С другой стороны, меня одолевало сомнение, таким ли уж длинным выйдет этот «остаток». Помните старую мудрую пословицу о парне, который чересчур много знал, и еще одну – насчет неразговорчивости покойника? Но, по чести сказать, я начал доверять этим людям. Сами по себе они рассказывали о Бонфорте больше, чем все пленки и фото, вместе взятые. Я начал понимать, что политический деятель – не просто некая человеческая фигура, это люди, сплотившиеся вокруг и поддерживающие его. Не будь Бонфорт достойным человеком, рядом с ним никогда не сложилось бы такой команды.
Наибольшей проблемой оказался марсианский язык. Как большинство актеров, я в свое время нахватал понемногу – марсианский, венерианский, наречия спутников Юпитера – хватит, чтоб выдать пару слов перед камерой или на сцене. Но эти «раскатистые» или «дрожащие» согласные… Наши голосовые связки далеко не так универсальны, как мембраны у марсиан. А транскрипция марсианских звуков привычным для нас алфавитом – «ккк», «жжж» или там «ррр» – имеет столько же общего с их настоящим звучанием, как «г» в слове «гну» – со щелчком на вдохе, который произносят в этом слове банту. А «жжж», в частности, ближе всего к приветственному улюлюканью в Бронксе.

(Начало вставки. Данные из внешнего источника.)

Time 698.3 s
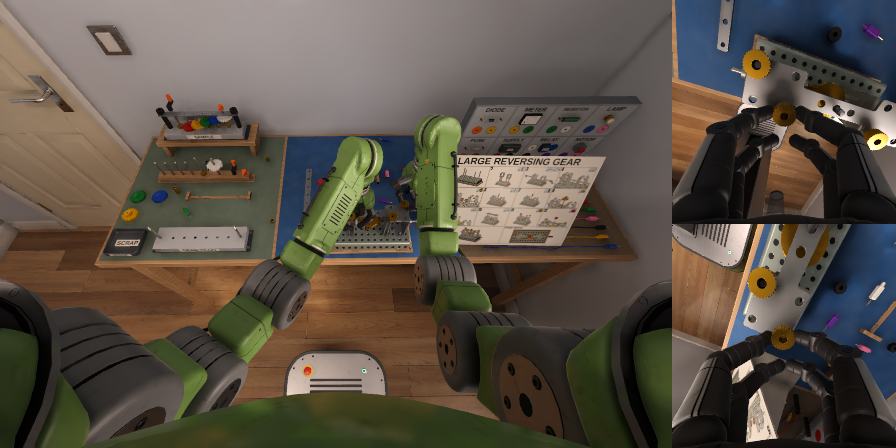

Счастье еще, что Бонфорт не блистал способностью к языкам, а я все-таки профессиональный актер и довольно легко подражаю как пиле, которая наткнулась на гвоздь, так и потревоженной наседке. Марсианский же я должен был освоить лишь в той мере, в какой владел им Бонфорт. Он изучал язык, компенсируя недостаток способности трудолюбием: все, что заучивал, непременно писал на пленку и по записи исправлял ошибки.
Таким образом, я получил возможность работать над его ошибками с проектором и Пенни, которая меняла кассеты и отвечала на вопросы.
Земные языки делятся на четыре группы: флективные, как англо-американский, аморфные, вроде китайского, агглютинативные, например турецкий, и полисинтетические, скажем эскимосский. К последним теперь относят и инопланетные – такие странные и непривычные, что порой совершенно не поддаются человеческому восприятию. Чего стоит один неповторяющийся, или эмерджентный, венерианский… По сравнению с ним марсианский еще ничего – он хоть по форме похож на земные. Упрощенный марсианский, язык торговли, по типу относится к аморфным и содержит только простые конкретные понятия, вроде приветствия: «Я вижу тебя». Высокий марсианский полисинтетичен и включает в себя массу оттенков для выражения сложнейших отношений в их традиционной системе поощрений и взысканий, обязанностей и обязательств. Для Бонфорта он оказался почти непосильным; Пенни рассказывала, что марсианские точечные тексты Бонфорт читал довольно бегло, но на высоком марсианском мог изъясняться лишь сотней-другой фраз.